R/IndexBeta.R

In Qval: The Q-Matrix Validation Methods Framework

#' Calculate \eqn{\beta}
#'
#' @description
#' The function is able to calculate the \eqn{\beta} index for all items after fitting \code{CDM} or directly.
#'
#' @param Y A required \eqn{N} × \eqn{I} matrix or \code{data.frame} consisting of the responses of \code{N} individuals
#'          to \eqn{N} × \eqn{I} items. Missing values need to be coded as \code{NA}.

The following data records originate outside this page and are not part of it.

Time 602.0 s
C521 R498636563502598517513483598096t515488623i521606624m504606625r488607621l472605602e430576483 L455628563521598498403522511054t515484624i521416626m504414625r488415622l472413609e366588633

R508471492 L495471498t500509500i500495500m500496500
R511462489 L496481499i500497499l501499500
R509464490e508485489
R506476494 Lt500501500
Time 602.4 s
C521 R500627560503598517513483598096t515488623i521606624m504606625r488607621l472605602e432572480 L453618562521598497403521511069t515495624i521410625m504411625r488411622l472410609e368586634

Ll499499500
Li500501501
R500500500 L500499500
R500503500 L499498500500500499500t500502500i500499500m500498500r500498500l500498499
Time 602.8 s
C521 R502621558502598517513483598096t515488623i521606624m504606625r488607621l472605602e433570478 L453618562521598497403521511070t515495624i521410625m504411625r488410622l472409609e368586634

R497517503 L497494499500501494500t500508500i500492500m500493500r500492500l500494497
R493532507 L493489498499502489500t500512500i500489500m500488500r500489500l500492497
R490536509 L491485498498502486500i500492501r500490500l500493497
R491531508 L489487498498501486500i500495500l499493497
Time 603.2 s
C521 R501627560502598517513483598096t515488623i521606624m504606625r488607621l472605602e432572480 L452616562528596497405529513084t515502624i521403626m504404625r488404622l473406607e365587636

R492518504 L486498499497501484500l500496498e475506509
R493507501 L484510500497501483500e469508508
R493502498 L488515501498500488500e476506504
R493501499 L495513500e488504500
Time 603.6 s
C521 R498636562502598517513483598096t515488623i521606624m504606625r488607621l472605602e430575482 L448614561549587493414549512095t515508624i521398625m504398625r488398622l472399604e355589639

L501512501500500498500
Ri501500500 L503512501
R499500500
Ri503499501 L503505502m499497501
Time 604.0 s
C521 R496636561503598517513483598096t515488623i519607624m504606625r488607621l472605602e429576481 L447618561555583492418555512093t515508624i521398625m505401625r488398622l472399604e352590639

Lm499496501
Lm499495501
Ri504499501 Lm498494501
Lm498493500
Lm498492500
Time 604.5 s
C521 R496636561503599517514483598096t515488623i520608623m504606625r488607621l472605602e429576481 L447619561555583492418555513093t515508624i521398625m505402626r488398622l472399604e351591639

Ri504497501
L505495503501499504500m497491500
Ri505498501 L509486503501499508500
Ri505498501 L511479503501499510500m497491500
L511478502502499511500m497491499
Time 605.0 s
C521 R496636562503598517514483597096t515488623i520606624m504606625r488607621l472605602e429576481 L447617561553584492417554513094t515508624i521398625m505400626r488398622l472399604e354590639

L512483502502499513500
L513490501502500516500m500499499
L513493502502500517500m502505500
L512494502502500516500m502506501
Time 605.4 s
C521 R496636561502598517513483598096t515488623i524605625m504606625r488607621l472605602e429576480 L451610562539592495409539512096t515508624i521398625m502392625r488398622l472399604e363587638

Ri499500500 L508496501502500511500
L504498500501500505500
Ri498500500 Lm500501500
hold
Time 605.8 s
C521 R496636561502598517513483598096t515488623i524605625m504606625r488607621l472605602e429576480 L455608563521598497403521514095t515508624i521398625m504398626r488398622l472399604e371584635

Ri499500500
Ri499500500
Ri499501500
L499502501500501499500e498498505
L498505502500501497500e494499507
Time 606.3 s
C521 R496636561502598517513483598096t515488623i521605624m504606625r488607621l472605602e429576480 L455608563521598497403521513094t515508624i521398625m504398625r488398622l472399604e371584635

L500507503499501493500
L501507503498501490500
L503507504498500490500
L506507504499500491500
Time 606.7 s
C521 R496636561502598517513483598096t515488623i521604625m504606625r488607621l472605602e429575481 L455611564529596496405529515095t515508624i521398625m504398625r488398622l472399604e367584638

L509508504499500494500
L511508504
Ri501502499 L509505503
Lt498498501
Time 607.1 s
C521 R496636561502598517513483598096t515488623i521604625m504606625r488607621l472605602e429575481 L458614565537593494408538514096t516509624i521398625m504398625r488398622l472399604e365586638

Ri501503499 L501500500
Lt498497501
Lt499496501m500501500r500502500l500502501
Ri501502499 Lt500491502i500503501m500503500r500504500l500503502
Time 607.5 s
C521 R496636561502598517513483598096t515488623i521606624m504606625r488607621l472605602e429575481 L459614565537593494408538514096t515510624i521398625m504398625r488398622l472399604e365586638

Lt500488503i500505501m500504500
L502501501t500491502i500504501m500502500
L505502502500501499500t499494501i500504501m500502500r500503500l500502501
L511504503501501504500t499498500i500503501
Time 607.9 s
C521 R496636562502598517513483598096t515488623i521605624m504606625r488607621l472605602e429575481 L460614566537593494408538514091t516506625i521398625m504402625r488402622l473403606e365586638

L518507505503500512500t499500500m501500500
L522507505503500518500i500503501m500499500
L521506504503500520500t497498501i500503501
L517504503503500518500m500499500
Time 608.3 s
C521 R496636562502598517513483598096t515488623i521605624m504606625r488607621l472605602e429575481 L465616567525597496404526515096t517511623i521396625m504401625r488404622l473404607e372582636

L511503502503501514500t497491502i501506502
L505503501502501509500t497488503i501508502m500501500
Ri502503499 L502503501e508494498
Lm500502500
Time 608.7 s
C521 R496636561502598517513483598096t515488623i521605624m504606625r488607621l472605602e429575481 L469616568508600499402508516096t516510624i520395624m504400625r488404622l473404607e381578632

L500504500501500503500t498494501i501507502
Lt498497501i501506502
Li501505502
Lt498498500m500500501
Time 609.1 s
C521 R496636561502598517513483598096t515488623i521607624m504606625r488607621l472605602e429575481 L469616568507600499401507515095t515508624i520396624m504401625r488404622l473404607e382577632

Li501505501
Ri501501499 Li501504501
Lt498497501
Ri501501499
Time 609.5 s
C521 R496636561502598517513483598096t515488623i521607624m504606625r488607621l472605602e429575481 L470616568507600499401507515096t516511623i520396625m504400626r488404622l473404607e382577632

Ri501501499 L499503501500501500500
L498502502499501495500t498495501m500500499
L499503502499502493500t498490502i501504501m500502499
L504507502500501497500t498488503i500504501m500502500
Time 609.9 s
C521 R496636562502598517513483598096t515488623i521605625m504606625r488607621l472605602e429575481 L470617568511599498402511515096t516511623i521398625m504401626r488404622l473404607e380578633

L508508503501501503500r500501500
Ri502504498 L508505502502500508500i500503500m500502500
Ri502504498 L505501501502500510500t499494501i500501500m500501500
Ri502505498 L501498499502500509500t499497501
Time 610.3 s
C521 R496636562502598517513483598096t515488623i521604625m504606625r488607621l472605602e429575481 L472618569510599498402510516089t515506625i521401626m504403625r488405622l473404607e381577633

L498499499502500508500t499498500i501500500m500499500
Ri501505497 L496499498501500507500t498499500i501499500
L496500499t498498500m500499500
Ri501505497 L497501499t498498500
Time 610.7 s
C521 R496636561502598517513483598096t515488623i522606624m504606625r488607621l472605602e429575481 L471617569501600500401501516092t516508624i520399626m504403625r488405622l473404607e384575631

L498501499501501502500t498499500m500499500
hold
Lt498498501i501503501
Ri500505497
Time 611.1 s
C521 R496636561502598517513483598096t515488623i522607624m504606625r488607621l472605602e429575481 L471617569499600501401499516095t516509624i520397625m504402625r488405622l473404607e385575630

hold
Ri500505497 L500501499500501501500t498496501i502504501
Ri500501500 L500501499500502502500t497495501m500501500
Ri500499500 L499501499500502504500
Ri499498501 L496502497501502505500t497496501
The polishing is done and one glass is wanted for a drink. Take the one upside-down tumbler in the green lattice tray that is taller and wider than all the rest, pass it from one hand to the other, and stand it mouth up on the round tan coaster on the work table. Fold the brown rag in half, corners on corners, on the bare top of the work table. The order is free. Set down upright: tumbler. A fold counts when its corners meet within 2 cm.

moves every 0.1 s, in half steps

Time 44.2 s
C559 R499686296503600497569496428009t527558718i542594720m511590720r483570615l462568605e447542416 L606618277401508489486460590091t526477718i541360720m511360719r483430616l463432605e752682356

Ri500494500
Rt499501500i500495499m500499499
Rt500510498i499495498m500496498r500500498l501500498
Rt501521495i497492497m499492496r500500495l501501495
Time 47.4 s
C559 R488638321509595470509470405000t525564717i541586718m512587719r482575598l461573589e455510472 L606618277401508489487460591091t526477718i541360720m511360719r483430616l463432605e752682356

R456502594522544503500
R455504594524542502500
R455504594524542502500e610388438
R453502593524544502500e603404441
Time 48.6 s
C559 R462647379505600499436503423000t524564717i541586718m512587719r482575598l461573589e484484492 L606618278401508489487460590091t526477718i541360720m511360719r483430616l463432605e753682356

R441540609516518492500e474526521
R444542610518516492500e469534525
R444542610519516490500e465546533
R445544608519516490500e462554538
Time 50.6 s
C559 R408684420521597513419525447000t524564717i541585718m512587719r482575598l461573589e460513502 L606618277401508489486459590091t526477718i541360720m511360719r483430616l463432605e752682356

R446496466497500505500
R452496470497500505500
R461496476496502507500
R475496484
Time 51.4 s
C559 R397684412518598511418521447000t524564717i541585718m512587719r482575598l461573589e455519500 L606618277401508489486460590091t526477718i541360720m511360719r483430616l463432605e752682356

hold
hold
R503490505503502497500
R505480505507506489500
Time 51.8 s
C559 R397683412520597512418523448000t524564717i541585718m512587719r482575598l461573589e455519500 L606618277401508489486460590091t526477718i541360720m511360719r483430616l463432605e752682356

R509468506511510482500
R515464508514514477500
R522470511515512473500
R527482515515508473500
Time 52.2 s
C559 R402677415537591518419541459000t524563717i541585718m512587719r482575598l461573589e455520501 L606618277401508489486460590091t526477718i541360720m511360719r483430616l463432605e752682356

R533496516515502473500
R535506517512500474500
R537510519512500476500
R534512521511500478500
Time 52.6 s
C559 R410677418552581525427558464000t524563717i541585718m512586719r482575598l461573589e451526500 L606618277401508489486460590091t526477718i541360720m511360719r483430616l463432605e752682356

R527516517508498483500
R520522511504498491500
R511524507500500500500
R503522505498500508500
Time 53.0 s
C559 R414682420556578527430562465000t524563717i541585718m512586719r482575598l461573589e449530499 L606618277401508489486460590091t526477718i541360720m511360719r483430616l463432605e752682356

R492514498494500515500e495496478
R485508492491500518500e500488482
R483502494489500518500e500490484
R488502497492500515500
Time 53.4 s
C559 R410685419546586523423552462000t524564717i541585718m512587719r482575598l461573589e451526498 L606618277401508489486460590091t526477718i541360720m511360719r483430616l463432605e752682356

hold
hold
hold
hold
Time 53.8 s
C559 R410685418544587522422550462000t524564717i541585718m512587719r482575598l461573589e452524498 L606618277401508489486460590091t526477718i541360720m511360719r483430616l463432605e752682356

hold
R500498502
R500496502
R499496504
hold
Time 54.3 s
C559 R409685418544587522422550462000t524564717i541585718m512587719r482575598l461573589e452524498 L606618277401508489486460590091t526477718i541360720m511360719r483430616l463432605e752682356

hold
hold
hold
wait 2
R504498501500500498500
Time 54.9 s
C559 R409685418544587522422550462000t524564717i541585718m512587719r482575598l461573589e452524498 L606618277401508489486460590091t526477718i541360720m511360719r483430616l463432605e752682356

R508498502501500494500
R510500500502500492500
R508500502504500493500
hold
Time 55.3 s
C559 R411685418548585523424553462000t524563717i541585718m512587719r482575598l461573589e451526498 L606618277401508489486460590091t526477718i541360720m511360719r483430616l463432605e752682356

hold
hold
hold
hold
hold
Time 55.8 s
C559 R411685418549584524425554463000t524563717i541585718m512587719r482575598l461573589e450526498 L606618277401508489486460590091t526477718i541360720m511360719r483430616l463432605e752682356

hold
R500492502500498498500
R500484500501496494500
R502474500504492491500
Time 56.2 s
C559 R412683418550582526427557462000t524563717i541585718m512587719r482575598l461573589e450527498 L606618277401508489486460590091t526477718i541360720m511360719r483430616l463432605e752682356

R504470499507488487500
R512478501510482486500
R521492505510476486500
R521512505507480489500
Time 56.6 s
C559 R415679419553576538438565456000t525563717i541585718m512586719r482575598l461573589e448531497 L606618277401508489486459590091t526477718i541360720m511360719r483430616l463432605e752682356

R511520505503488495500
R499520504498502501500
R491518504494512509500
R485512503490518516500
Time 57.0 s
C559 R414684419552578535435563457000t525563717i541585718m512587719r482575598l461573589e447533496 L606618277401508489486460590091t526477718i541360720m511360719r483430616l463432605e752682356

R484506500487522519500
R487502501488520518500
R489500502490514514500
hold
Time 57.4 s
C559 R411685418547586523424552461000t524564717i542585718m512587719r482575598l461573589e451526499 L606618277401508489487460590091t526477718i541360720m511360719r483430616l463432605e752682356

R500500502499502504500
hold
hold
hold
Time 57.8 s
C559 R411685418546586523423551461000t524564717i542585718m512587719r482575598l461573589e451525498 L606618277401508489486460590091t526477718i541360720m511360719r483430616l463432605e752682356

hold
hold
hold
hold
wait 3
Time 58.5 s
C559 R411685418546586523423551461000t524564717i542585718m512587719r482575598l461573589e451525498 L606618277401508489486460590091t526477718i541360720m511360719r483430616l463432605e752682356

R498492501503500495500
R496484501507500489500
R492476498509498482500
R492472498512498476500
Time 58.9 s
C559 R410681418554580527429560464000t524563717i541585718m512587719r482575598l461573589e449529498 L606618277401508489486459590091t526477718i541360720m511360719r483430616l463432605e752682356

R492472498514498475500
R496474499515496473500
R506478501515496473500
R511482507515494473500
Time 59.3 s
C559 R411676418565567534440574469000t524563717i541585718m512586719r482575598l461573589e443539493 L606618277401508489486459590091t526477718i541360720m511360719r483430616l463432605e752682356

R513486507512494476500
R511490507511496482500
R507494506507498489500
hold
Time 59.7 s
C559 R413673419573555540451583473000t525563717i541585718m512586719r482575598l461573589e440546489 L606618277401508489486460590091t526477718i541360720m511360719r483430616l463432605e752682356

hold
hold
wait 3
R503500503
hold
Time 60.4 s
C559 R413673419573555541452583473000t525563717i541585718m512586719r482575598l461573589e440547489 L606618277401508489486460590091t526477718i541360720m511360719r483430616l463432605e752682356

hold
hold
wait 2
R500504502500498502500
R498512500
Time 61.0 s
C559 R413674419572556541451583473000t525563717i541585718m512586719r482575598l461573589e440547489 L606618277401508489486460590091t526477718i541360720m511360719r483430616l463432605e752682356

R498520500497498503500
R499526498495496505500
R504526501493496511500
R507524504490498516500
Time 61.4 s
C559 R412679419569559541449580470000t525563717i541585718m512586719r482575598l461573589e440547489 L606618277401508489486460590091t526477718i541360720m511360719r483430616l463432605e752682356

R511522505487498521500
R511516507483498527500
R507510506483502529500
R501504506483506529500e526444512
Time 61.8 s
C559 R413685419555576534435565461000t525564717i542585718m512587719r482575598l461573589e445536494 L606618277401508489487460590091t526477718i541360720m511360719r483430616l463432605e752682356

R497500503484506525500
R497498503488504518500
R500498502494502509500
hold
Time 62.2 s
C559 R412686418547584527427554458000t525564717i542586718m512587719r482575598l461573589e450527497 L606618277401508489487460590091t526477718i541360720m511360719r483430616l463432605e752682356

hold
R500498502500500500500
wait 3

#' @param Q A required binary \eqn{I} × \eqn{K} matrix containing the attributes not required or required 
#'          master the items. The \code{i}th row of the matrix is a binary indicator vector indicating which
#'          attributes are not required (coded by 0) and which attributes are required (coded by 1) to master
#'          item \eqn{i}.
#' @param CDM.obj An object of class \code{CDM.obj}. Can be \code{NULL}, but when it is not \code{NULL}, it enables
#'                rapid validation of the Q-matrix without the need for parameter estimation.
#'                @seealso \code{\link[Qval]{CDM}}.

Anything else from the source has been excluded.